On Sat, 22 May 2021 at 04:55, Kingsley Idehen <kidehen@openlinksw.com>
wrote:

> On 5/21/21 2:29 PM, Martynas Jusevičius wrote:
> >>> I have a suggestion for a simple decentralized use case:
> >>>
> >>>     There are 2 agents running instances of the same application,
> >>> where the instances are peers since the application includes both a
> >>> server (with an RDF storage backend) and a client and can communicate
> >>> both ways.
> >>>     One of the agents accesses (dereferences) an RDF document on the
> >>> peer application, and stores that data in its own application.
> >>>
> >>> And that's it, to begin with. The intention is that now the agent can
> >>> cross-reference the new data with the rest of the data in its
> >>> application, e.g. using SPARQL if the storage supports it.

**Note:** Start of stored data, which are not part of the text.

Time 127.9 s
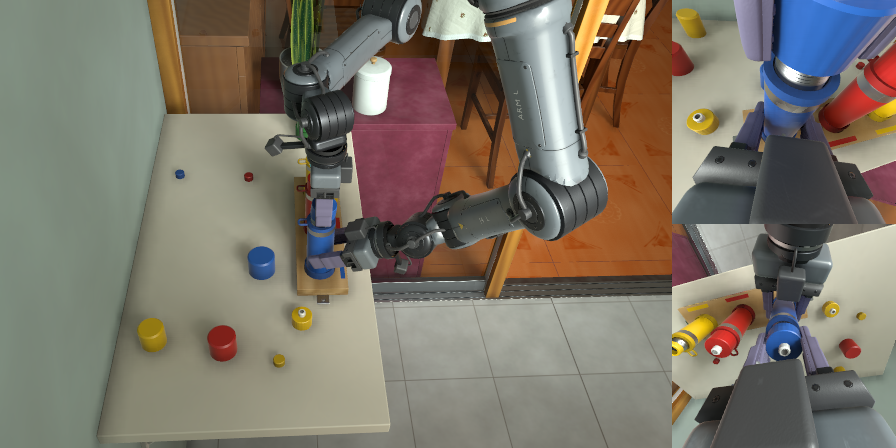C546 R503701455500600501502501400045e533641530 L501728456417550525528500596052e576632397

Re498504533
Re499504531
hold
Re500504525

> >>> Authentication, authorization are of course also in this picture, but
> >>> they are orthogonal, so for the sake of simplicity we can skip them
> >>> for now.
> >>>
> >>> Is that too simplistic? Then please show me an RDF-based app that can
> >>> do this out-of-the-box.
> >>
> >> Nice and simple use-case.
> > I'm glad we're in agreement here, that doesn't happen so often ;)
> >
> >> Here's a suggestion re most basic RWW use-case:
> >>
> >> A simple Application deployed in Single Page Application mode (ie.,
> >> HTML, CSS, and JS) that can achieve the following:
> >>
> >> 1. Authenticate using a variety of protocols
> >>
> >> 2. Insert, Update, or Delete Data using a simple data entry form or via
> >> SPARQL; authentication is multi-protocol thereby offering choices;
> >> storage options included a File System or DBMS; and all this subject to
> >> ACLs in place.
> >>
> >>
> >> Example:
> >>
> >> [1] https://github.com/OpenLinkSoftware/single-page-apps
> > I checked the demo here:
> > https://openlinksoftware.github.io/single-page-apps/data-entry-form.html
> >
> > Technically this example might match the description in my use case.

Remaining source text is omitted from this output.